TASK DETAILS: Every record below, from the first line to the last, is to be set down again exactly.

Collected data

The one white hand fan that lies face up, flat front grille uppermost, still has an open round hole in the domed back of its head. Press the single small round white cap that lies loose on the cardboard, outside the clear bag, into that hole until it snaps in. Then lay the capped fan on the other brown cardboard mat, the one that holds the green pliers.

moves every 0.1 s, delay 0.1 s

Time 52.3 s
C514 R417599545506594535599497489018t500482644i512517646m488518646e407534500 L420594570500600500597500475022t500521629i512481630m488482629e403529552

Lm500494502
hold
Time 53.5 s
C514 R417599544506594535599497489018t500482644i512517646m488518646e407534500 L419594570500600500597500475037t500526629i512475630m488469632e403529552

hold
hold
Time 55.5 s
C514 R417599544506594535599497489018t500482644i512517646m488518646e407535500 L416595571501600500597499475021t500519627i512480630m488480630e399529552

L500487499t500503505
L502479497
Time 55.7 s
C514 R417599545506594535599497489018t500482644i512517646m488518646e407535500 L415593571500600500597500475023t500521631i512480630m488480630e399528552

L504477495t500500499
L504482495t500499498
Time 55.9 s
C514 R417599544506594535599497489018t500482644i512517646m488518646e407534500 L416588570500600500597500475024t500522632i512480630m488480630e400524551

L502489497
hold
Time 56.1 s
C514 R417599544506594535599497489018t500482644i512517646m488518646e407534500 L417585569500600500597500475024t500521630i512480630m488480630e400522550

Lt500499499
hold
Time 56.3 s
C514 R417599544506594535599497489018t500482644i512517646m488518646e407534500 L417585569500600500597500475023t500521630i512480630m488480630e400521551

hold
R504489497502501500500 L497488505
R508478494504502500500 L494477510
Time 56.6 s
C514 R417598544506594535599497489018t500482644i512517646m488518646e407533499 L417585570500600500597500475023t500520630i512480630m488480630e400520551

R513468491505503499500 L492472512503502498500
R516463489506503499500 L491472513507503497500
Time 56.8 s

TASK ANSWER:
The one white hand fan that lies face up, flat front grille uppermost, still has an open round hole in the domed back of its head. Press the single small round white cap that lies loose on the cardboard, outside the clear bag, into that hole until it snaps in. Then lay the capped fan on the other brown cardboard mat, the one that holds the green pliers.

moves every 0.1 s, delay 0.1 s

Time 52.3 s
C514 R417599545506594535599497489018t500482644i512517646m488518646e407534500 L420594570500600500597500475022t500521629i512481630m488482629e403529552

Lm500494502
hold
Time 53.5 s
C514 R417599544506594535599497489018t500482644i512517646m488518646e407534500 L419594570500600500597500475037t500526629i512475630m488469632e403529552

hold
hold
Time 55.5 s
C514 R417599544506594535599497489018t500482644i512517646m488518646e407535500 L416595571501600500597499475021t500519627i512480630m488480630e399529552

L500487499t500503505
L502479497
Time 55.7 s
C514 R417599545506594535599497489018t500482644i512517646m488518646e407535500 L415593571500600500597500475023t500521631i512480630m488480630e399528552

L504477495t500500499
L504482495t500499498
Time 55.9 s
C514 R417599544506594535599497489018t500482644i512517646m488518646e407534500 L416588570500600500597500475024t500522632i512480630m488480630e400524551

L502489497
hold
Time 56.1 s
C514 R417599544506594535599497489018t500482644i512517646m488518646e407534500 L417585569500600500597500475024t500521630i512480630m488480630e400522550

Lt500499499
hold
Time 56.3 s
C514 R417599544506594535599497489018t500482644i512517646m488518646e407534500 L417585569500600500597500475023t500521630i512480630m488480630e400521551

hold
R504489497502501500500 L497488505
R508478494504502500500 L494477510
Time 56.6 s
C514 R417598544506594535599497489018t500482644i512517646m488518646e407533499 L417585570500600500597500475023t500520630i512480630m488480630e400520551

R513468491505503499500 L492472512503502498500
R516463489506503499500 L491472513507503497500
Time 56.8 s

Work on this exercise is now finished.